Plaintiff also complains that the Police Chief said he believed defendant's use of a weapon during the stop was proper. When plaintiff's counsel objected to the opinion, and asked that it be stricken, the court told counsel his point was made to the jury and to move on. The opinion came as no surprise to plaintiff as he was fully aware that the Police Chief considered defendant's use of a weapon to fall squarely within procedures to be followed in a motor vehicle stop. In the credibility charge the trial court gave, which was in accord with the Model Jury charge, jurors were told to consider bias in determining the weight to give to a witness's testimony. In light of the instruction, the statement, if error, appears harmless. The jurors can be safely assumed to have taken into account the Police Chief's relationship with both defendants.
As it progressed, the trial became contentious. During plaintiff's summation, defendants' counsel objected on several occasions. Plaintiff complains about one such instance when defendants' attorney said during plaintiff's summation that he was "ticked off" by what he characterized as plaintiff's attorney's misstatement of the evidence. Although the court instructed the jury about the substance of the objection, no mention was made of the language used. Trials can become highly emotional and at times attorneys are angered by their adversaries. Defendants' attorney's inappropriate remark is too innocuous to be considered to have unfairly influenced the jury.

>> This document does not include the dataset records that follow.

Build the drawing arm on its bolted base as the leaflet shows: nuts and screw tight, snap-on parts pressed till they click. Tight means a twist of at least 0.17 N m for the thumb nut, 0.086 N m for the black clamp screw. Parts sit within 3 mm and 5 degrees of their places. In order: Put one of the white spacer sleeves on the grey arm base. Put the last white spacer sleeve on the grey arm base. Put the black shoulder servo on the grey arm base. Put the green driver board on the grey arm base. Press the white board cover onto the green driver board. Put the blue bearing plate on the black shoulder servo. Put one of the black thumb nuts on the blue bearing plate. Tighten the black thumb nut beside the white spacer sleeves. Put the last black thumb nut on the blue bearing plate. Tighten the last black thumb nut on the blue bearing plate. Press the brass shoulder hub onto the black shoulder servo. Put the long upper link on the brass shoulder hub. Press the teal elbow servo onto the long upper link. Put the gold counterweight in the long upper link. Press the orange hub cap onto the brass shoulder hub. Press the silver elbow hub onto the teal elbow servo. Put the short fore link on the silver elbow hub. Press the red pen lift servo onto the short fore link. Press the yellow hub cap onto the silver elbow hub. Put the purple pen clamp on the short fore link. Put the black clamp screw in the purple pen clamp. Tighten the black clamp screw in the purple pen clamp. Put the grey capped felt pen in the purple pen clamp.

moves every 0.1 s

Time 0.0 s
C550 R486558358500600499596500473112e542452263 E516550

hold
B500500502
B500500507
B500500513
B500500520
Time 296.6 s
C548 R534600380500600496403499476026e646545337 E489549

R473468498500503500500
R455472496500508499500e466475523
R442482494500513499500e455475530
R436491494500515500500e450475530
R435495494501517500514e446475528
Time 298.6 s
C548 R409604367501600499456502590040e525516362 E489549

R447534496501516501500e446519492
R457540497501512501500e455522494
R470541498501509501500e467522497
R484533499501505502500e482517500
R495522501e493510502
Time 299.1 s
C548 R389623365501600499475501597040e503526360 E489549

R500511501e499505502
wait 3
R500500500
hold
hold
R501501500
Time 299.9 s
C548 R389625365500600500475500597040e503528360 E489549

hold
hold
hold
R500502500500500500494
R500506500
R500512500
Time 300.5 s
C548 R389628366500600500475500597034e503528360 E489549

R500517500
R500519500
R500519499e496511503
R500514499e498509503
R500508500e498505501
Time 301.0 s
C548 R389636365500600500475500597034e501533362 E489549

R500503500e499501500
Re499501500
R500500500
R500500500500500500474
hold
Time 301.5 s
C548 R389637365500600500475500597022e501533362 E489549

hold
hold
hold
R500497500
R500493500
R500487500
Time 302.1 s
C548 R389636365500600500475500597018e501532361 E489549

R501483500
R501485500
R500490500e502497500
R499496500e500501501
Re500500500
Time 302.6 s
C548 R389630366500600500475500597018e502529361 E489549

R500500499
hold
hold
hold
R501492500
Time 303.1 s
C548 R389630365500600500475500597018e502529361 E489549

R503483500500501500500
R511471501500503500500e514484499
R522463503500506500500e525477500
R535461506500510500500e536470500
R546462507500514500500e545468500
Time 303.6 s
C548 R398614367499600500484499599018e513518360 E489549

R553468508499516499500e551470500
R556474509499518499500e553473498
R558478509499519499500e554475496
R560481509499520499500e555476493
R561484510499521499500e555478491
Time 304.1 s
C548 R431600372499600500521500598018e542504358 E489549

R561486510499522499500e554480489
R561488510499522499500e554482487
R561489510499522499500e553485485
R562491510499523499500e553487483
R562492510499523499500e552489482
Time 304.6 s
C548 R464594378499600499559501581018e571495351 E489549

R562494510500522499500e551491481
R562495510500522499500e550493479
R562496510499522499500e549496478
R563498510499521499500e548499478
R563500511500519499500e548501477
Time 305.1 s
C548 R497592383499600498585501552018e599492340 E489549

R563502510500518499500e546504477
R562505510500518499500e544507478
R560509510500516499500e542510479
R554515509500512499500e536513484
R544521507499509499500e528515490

That expression, like the other comments complained of, simply does not rise to the level of "extraneous considerations" having the capacity to unfairly influence the outcome of the trial. All are relatively minor when viewed in the context in which they were made. There was no error, harmless or otherwise, due to the making of the statements. Therefore there were no cumulative errors which would warrant reversal of the jury's verdict.
In light of the above, we will not address defendants' contentions that the court wrongfully excluded evidence of plaintiff's intoxication as the issue is moot. Neither will we reach the question of the admissibility of plaintiff's medical testimony.